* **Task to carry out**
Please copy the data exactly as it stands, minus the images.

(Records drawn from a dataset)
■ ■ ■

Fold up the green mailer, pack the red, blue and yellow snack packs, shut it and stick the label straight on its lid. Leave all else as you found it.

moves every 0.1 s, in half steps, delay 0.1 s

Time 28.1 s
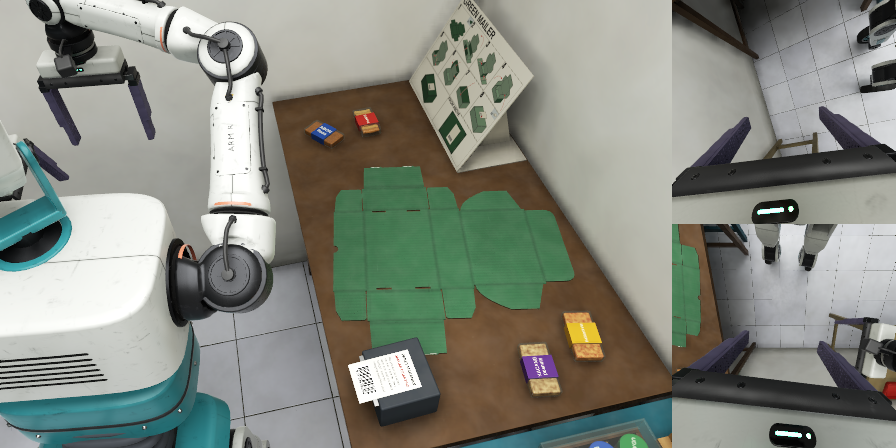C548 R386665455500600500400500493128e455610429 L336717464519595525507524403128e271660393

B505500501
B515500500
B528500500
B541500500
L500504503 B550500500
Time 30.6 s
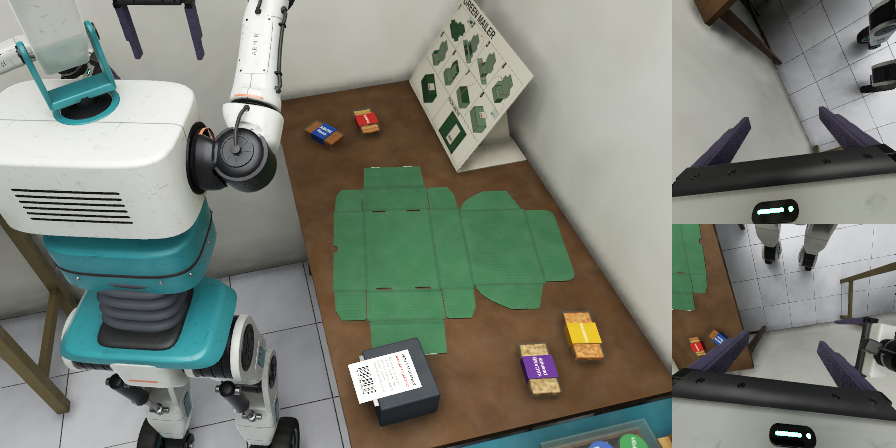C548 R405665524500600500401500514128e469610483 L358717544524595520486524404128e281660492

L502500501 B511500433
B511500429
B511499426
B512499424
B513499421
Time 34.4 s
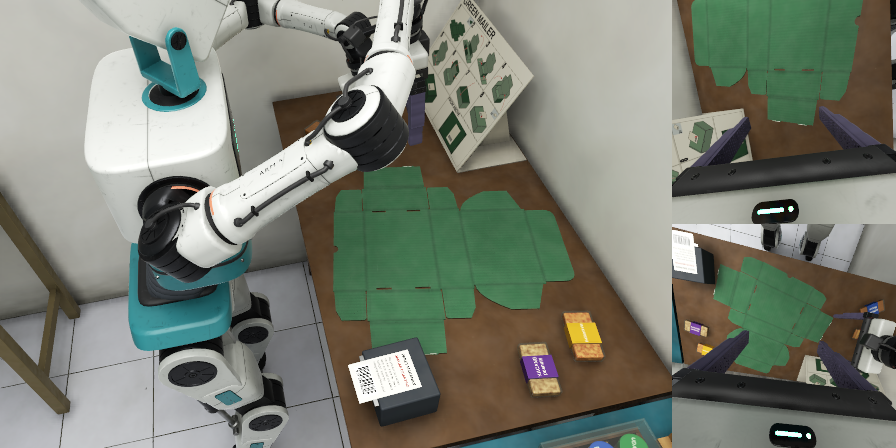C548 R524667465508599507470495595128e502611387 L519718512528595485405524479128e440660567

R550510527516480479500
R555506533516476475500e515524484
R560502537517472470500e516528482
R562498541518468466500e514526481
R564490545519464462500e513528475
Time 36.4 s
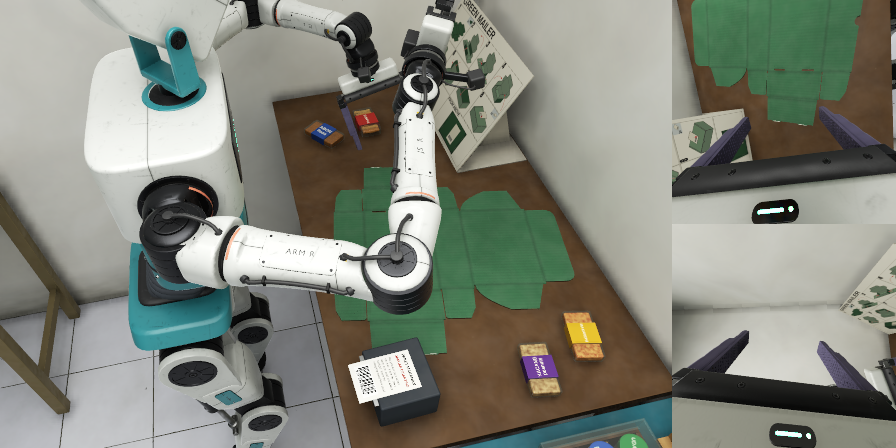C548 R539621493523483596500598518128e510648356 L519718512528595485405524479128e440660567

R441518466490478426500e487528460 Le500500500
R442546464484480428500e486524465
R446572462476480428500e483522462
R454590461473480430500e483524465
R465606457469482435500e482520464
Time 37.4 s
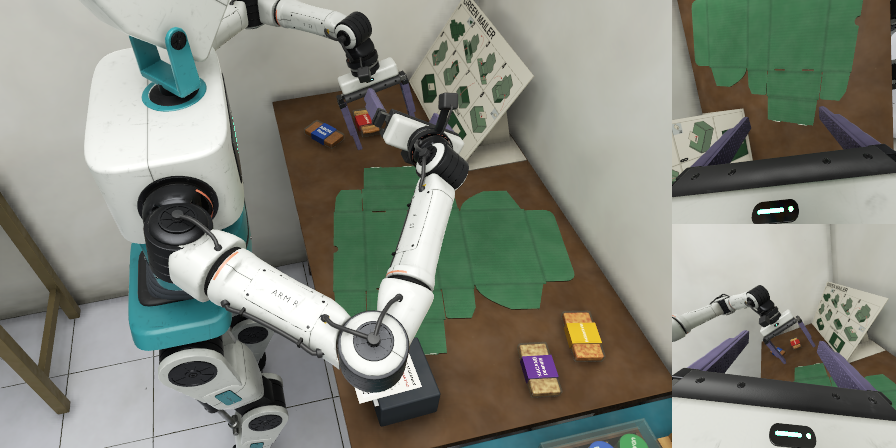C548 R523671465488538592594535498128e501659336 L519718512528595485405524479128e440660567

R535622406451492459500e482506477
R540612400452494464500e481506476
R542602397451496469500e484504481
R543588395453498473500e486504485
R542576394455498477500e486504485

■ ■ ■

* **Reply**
Fold up the green mailer, pack the red, blue and yellow snack packs, shut it and stick the label straight on its lid. Leave all else as you found it.

moves every 0.1 s, in half steps, delay 0.1 s

Time 28.1 s
C548 R386665455500600500400500493128e455610429 L336717464519595525507524403128e271660393

B505500501
B515500500
B528500500
B541500500
L500504503 B550500500
Time 30.6 s
C548 R405665524500600500401500514128e469610483 L358717544524595520486524404128e281660492

L502500501 B511500433
B511500429
B511499426
B512499424
B513499421
Time 34.4 s
C548 R524667465508599507470495595128e502611387 L519718512528595485405524479128e440660567

R550510527516480479500
R555506533516476475500e515524484
R560502537517472470500e516528482
R562498541518468466500e514526481
R564490545519464462500e513528475
Time 36.4 s
C548 R539621493523483596500598518128e510648356 L519718512528595485405524479128e440660567

R441518466490478426500e487528460 Le500500500
R442546464484480428500e486524465
R446572462476480428500e483522462
R454590461473480430500e483524465
R465606457469482435500e482520464
Time 37.4 s
C548 R523671465488538592594535498128e501659336 L519718512528595485405524479128e440660567

R535622406451492459500e482506477
R540612400452494464500e481506476
R542602397451496469500e484504481
R543588395453498473500e486504485
R542576394455498477500e486504485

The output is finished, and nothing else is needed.